Forget the Farmers – Farm Credit Bets Big on Luxury Pursuits
Let’s examine the startling and true story of Patricia Kluge – the inheritor of a mansion and the recipient of $1 million in annual payments from a divorce settlement from her billionaire ex-husband.
Aiming to grow her fortune, she opened the 960-acre Kluge Estate Winery and Vineyard near the home. In an attempt to increase the winery’s output and construct luxury homes on the estate, Kluge sought – and somehow obtained – a $34 million loan from Farm Credit of Virginias (FCV).
That’s when reality hit.
A lack of consumer interest in the homes and the winery itself forced Kluge to sell the mansion and her personal belongings.
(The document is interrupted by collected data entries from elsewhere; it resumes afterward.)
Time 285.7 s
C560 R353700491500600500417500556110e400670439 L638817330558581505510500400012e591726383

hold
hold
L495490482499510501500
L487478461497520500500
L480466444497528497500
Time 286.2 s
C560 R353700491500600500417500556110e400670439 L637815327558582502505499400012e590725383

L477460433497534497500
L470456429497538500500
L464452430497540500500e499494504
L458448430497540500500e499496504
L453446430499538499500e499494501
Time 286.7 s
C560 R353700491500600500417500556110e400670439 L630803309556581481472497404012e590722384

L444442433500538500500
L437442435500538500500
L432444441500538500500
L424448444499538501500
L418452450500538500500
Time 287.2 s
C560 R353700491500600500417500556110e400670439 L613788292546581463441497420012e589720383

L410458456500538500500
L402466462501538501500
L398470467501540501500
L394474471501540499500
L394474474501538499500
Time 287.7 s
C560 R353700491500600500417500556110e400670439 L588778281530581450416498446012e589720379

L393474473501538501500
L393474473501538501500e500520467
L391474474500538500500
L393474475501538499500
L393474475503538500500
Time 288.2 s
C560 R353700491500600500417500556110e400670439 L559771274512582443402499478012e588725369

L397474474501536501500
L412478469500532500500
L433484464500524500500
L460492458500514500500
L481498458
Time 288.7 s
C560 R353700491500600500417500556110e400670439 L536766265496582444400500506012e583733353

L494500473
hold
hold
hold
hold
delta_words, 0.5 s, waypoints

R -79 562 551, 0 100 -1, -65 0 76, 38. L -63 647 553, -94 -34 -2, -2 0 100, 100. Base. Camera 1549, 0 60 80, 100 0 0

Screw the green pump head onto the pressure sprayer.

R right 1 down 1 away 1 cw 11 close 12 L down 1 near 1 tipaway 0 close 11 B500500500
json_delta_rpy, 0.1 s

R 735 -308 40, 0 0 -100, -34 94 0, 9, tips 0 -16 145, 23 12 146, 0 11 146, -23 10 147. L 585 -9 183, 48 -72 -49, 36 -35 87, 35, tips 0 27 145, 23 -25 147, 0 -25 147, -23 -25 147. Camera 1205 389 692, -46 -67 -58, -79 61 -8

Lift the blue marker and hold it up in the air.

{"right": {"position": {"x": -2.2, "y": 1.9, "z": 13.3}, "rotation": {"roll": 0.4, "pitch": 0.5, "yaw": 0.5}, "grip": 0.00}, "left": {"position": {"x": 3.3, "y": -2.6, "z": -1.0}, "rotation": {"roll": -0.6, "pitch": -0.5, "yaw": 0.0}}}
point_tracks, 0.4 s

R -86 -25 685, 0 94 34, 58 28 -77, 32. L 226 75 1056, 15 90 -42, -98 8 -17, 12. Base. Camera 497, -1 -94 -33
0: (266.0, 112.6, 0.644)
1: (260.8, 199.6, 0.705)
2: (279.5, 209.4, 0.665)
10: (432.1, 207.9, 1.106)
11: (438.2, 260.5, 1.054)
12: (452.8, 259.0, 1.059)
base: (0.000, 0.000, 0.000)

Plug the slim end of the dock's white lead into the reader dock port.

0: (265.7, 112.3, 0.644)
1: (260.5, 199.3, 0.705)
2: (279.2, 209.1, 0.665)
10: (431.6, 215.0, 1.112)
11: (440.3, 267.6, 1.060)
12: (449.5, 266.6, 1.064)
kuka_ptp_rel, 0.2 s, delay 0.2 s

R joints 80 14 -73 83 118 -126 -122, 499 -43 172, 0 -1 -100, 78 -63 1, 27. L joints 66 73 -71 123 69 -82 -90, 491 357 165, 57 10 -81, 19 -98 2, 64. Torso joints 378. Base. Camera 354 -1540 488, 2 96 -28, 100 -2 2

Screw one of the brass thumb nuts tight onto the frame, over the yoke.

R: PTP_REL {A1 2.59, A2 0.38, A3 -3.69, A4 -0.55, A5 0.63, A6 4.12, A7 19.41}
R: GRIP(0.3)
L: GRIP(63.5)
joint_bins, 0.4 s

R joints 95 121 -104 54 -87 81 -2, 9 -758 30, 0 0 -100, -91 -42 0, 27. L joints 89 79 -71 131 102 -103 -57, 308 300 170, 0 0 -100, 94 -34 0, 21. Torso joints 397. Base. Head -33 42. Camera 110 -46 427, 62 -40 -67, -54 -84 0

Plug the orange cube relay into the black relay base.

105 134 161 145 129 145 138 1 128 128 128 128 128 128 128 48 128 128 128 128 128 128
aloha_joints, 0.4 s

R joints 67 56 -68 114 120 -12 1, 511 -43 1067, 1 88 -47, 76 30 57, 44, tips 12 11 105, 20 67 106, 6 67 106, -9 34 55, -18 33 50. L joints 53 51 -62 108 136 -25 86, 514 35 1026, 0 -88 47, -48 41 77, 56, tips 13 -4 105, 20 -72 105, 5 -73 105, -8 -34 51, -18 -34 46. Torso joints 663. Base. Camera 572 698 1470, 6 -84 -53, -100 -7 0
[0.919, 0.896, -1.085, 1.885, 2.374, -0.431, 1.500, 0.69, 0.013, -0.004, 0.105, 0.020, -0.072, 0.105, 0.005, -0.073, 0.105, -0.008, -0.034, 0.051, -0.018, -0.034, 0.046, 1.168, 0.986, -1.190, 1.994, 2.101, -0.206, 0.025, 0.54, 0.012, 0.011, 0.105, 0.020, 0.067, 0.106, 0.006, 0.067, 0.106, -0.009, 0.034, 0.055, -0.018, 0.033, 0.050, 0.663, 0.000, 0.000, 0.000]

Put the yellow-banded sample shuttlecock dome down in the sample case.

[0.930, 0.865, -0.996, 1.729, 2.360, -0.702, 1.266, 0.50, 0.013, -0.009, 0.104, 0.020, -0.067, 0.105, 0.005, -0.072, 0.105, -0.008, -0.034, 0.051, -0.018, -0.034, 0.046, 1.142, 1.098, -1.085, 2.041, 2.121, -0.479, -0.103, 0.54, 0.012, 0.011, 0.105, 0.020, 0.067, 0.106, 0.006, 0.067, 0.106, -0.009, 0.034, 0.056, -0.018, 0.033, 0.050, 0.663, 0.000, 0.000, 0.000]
Still in debt, she defaulted on the enormous Farm Credit loan.
Business mogul Donald Trump seized the opportunity, purchasing the estate and winery for tens of millions of dollars less than the original sticker price after a brief, stubborn refusal by FCV to part ways with the property that it had effectively helped subsidize.
It goes without saying then that this circumstance was an egregious violation of the spirit of the Farm Credit Act.
Farm Credit acknowledges that “Congress established the System in 1916 to provide a reliable source of credit for the nation’s farmers and ranchers,” yet Kluge was very clearly not a farmer nor a rancher, so it’s anyone’s guess as to why FCV thought it’d be wise to underwrite a massive line of credit to finance her proposed luxury estate and winery – a business that FCV seemingly did not understand.
Unfortunately for farmers, ranchers and taxpayers as a whole, this was not an isolated engagement, but rather a specific case of Farm Credit’s broader mission creep, loss of focus and penchant for risky loans.